Wasps in the bathroom

When you live in the tropics, you live with the wildlife. Especially if – as is the case here in Malaysia – there are no screens on the houses. I also have a family of civets living in the roof, and a myriad of hyperactive, anxiety-ridden treeshrews (which don’t live in trees and aren’t shrews) in the garden.

Sometimes the animal life is not as welcome. Cockroaches are part of life, and the war I declared on them when I first arrived will never be won. At least not by me.

For the last couple of days, a wasp has been building a mud sarcophagus, rather like an inch long turd, on the back of the bathroom door. Six turds in fact, built into a packet shape and doubtless containing not only an egg but also a paralysed victim whose fate is to be eaten alive. I tried removing the first effort, but she just came back and built another, so I shall wait until she is finished.

Wasps and I have a chequered history. After a number of painful encounters, I developed an allergy to the sting of at least one variety, and a single sting results in an inflamed lump six inches long. In fact, when people speak of the dangers of the rainforest, it’s the humble wasp that sends shivers of fear though me, not tigers and leopards.

The worst encounter I had was when we were walking though a mangrove swamp in search of the nesting colony of some Adjutant Storks. The guide, a local boy of about twelve, brushed against a wasp colony in a rotten tree stump.

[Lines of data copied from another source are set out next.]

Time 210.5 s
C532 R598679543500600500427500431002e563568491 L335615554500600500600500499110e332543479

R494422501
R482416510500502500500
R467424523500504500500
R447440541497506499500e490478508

By the time I realised what had happened, I was being stung. I fled, yelling. No more picking my way through finding solid ground -I just plunged towards the bund, leaving my shoes sucked off my feet by the gluey grey mangrove mud. As I fled, I was taking my anti-histamines out of belt pouch and swallowing the strongest dose…but in truth, I thought I was going to die.

By the time we had left the wasps behind, I had thirty-five stings, more than my three companions put together. I was also caked in mud and barefoot – even my socks were gone, and there was no way I was going back there to have a look for my shoes! Luckily, I didn’t appear to be allergic to this particular wasp.

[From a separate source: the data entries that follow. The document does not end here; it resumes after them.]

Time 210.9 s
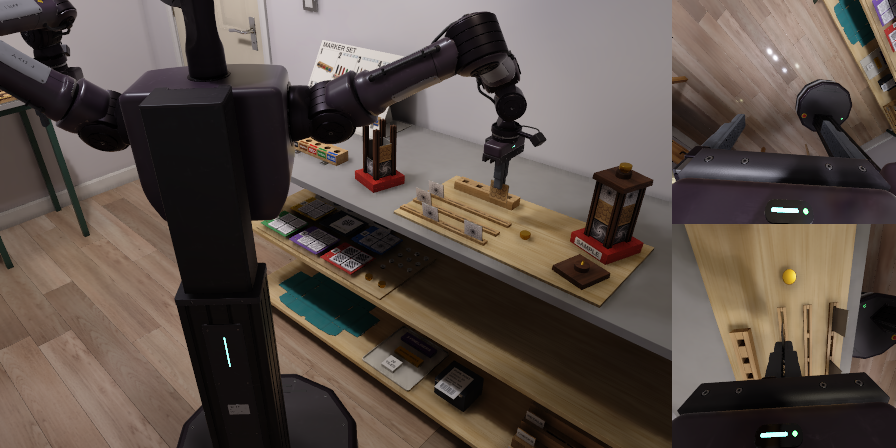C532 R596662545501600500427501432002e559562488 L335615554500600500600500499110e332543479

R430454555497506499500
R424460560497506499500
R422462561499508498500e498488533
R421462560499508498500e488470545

All of us washed up in the brackish drainage channel and began the long walk back to the car feeling very sorry for ourselves. There was a single house on stilts there next to the bund, and the owner took one look at our sorry band and invited us in for a drink. We sat on the bare boards of the floor (there were no chairs) and drank incredibly sweet tea. My friend produced a packet of imported biscuits from his pack – they probably cost as much as the owner of that hut earned in a day – and we shared them with the family.

Why is it that the poor always seem to be the most hospitable? When I remember that day, it’s that moment – sitting on the floor, wet and dirty and sore, drinking black tea-flavoured sugar – that resonates.


Comments

Wasps in the bathroom — 5 Comments

  1. Here screens are usually limited to bedrooms. I have never found a house here that uses screens the way we do in Australia – on all doors and windows throughout the house. It is not that attractive, for a start…

    Ah, I could have done with a dryer though, back at the time of the KL flood back in the 70s. It rained nonstop for 7 days and I had a small baby. Disposable nappies (diapers) were hard to get and way beyond our budget…so the whole house was festooned with wet washing.

    I remember having to escort the cat outside with an umbrella to do its business!

  2. I know exactly what you mean about being allergic to wasps – I’m allergic to European Wasps and will run a mile if I see one. Thank goodness I’ve not seen them yet in Cairns (yep, it’s me, DM).

    When I turned allergic it wasn’t with a refined whacking great lump on my foot (I’d trodden on one) but with a distinct lack of breathing that had my french pen-friend in hysterics and my mum racing me down to the local doctor for an antihistamine shot.